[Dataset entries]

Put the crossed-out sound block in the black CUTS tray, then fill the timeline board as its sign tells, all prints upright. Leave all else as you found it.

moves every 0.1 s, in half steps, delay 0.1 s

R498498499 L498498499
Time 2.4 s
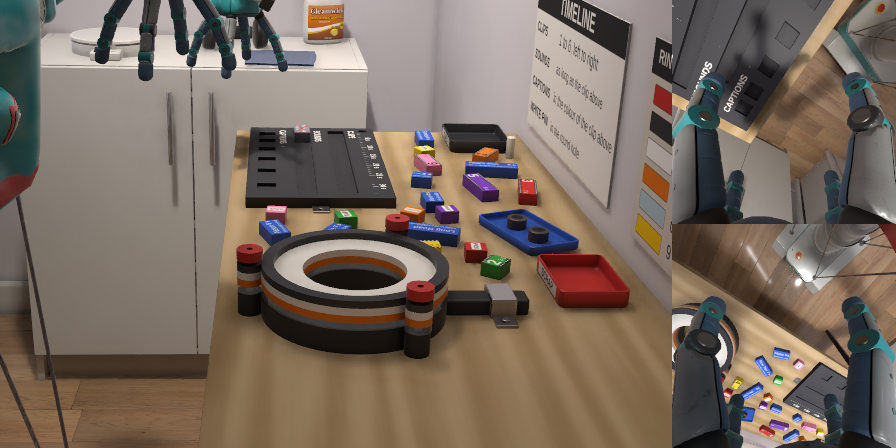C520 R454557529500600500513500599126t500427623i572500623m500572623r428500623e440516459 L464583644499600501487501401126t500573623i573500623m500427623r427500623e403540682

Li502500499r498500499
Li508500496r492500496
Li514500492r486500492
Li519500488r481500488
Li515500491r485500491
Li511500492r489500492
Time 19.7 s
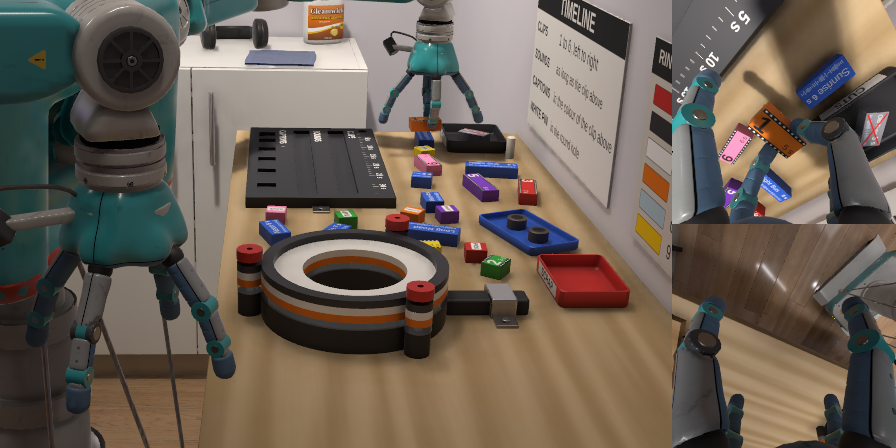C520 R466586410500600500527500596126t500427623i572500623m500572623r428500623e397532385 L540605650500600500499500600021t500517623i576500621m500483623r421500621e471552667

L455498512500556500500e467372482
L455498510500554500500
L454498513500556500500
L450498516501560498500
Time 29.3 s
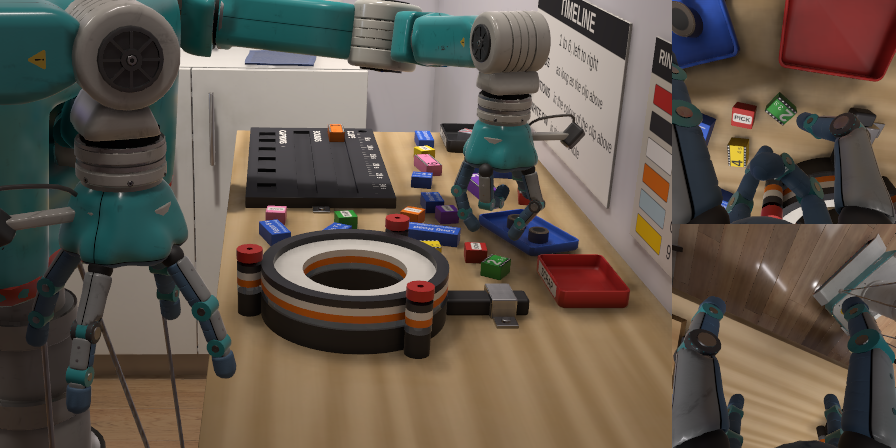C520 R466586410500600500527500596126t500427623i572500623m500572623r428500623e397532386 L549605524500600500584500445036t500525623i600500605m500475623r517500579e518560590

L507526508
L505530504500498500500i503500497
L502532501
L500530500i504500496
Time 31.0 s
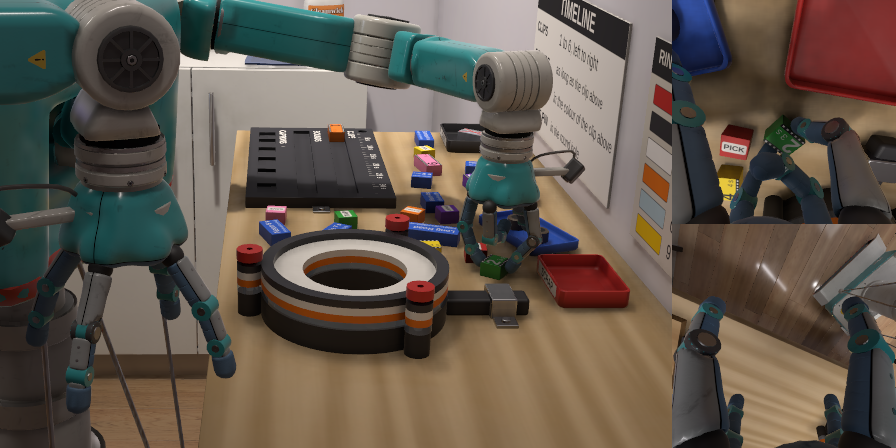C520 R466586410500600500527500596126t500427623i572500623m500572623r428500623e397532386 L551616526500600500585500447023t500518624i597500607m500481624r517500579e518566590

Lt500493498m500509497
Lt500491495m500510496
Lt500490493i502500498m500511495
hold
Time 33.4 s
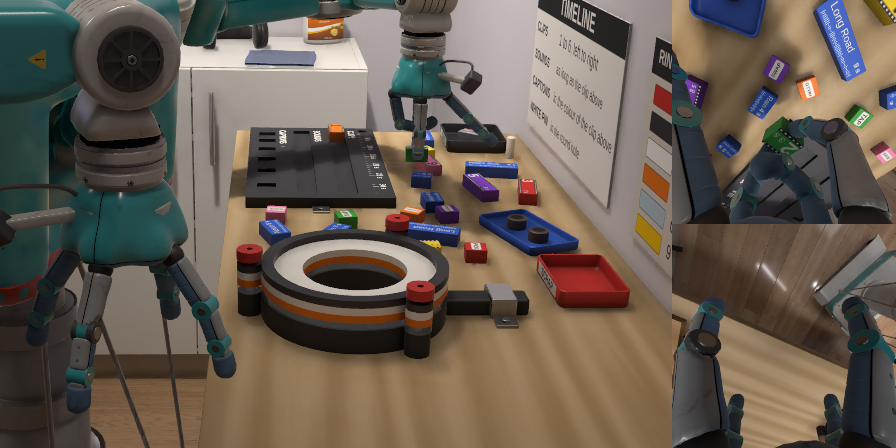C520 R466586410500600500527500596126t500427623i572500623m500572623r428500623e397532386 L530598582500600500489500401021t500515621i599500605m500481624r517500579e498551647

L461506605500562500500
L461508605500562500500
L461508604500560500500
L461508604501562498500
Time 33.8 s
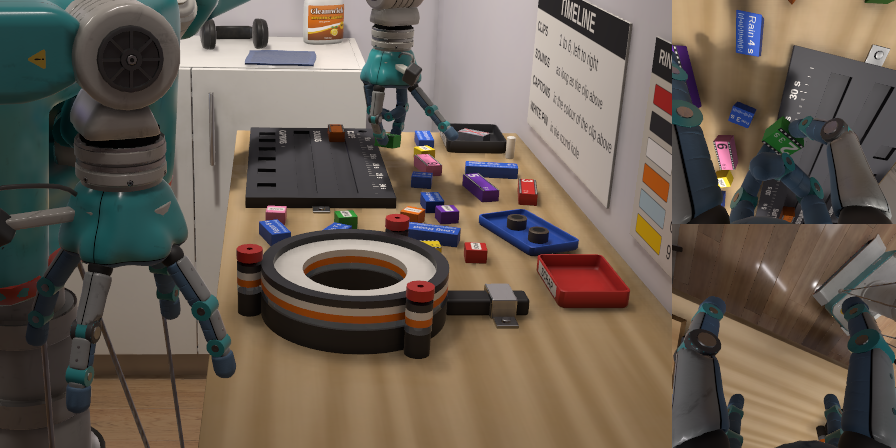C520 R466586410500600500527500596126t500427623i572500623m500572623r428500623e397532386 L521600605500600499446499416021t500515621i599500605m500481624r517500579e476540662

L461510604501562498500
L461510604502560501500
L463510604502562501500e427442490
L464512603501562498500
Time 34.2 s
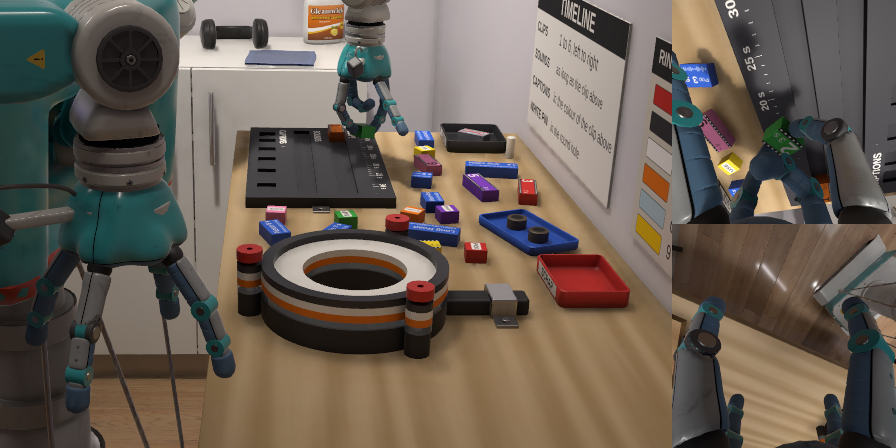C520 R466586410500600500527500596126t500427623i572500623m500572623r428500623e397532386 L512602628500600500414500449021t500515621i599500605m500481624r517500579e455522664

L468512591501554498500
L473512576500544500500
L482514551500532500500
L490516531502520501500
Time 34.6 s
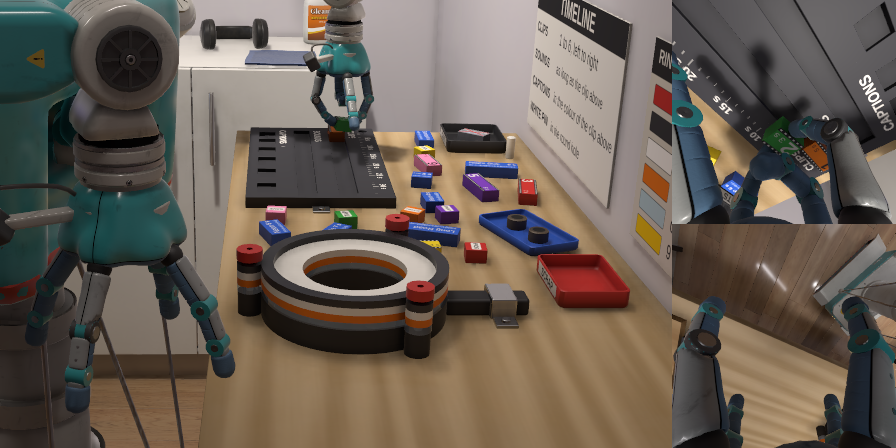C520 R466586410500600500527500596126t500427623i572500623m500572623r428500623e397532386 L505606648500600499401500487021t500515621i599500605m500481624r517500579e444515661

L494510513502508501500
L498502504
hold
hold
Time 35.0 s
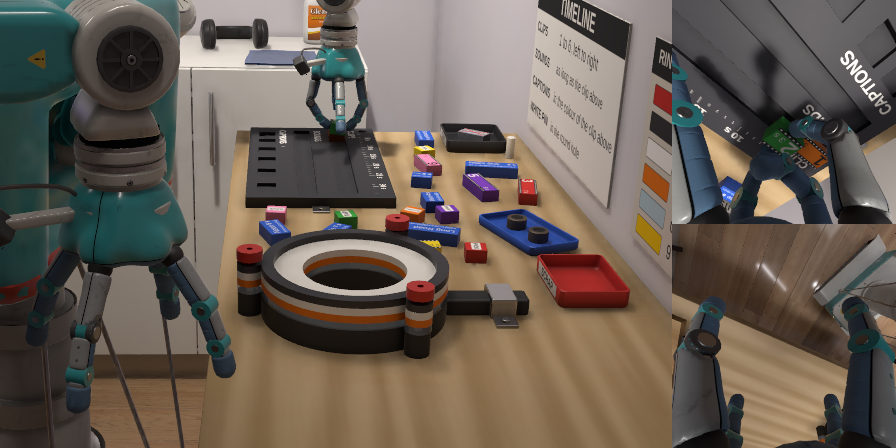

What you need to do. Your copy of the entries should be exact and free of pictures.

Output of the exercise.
Put the crossed-out sound block in the black CUTS tray, then fill the timeline board as its sign tells, all prints upright. Leave all else as you found it.

moves every 0.1 s, in half steps, delay 0.1 s

R498498499 L498498499
Time 2.4 s
C520 R454557529500600500513500599126t500427623i572500623m500572623r428500623e440516459 L464583644499600501487501401126t500573623i573500623m500427623r427500623e403540682

Li502500499r498500499
Li508500496r492500496
Li514500492r486500492
Li519500488r481500488
Li515500491r485500491
Li511500492r489500492
Time 19.7 s
C520 R466586410500600500527500596126t500427623i572500623m500572623r428500623e397532385 L540605650500600500499500600021t500517623i576500621m500483623r421500621e471552667

L455498512500556500500e467372482
L455498510500554500500
L454498513500556500500
L450498516501560498500
Time 29.3 s
C520 R466586410500600500527500596126t500427623i572500623m500572623r428500623e397532386 L549605524500600500584500445036t500525623i600500605m500475623r517500579e518560590

L507526508
L505530504500498500500i503500497
L502532501
L500530500i504500496
Time 31.0 s
C520 R466586410500600500527500596126t500427623i572500623m500572623r428500623e397532386 L551616526500600500585500447023t500518624i597500607m500481624r517500579e518566590

Lt500493498m500509497
Lt500491495m500510496
Lt500490493i502500498m500511495
hold
Time 33.4 s
C520 R466586410500600500527500596126t500427623i572500623m500572623r428500623e397532386 L530598582500600500489500401021t500515621i599500605m500481624r517500579e498551647

L461506605500562500500
L461508605500562500500
L461508604500560500500
L461508604501562498500
Time 33.8 s
C520 R466586410500600500527500596126t500427623i572500623m500572623r428500623e397532386 L521600605500600499446499416021t500515621i599500605m500481624r517500579e476540662

L461510604501562498500
L461510604502560501500
L463510604502562501500e427442490
L464512603501562498500
Time 34.2 s
C520 R466586410500600500527500596126t500427623i572500623m500572623r428500623e397532386 L512602628500600500414500449021t500515621i599500605m500481624r517500579e455522664

L468512591501554498500
L473512576500544500500
L482514551500532500500
L490516531502520501500
Time 34.6 s
C520 R466586410500600500527500596126t500427623i572500623m500572623r428500623e397532386 L505606648500600499401500487021t500515621i599500605m500481624r517500579e444515661

L494510513502508501500
L498502504
hold
hold
Time 35.0 s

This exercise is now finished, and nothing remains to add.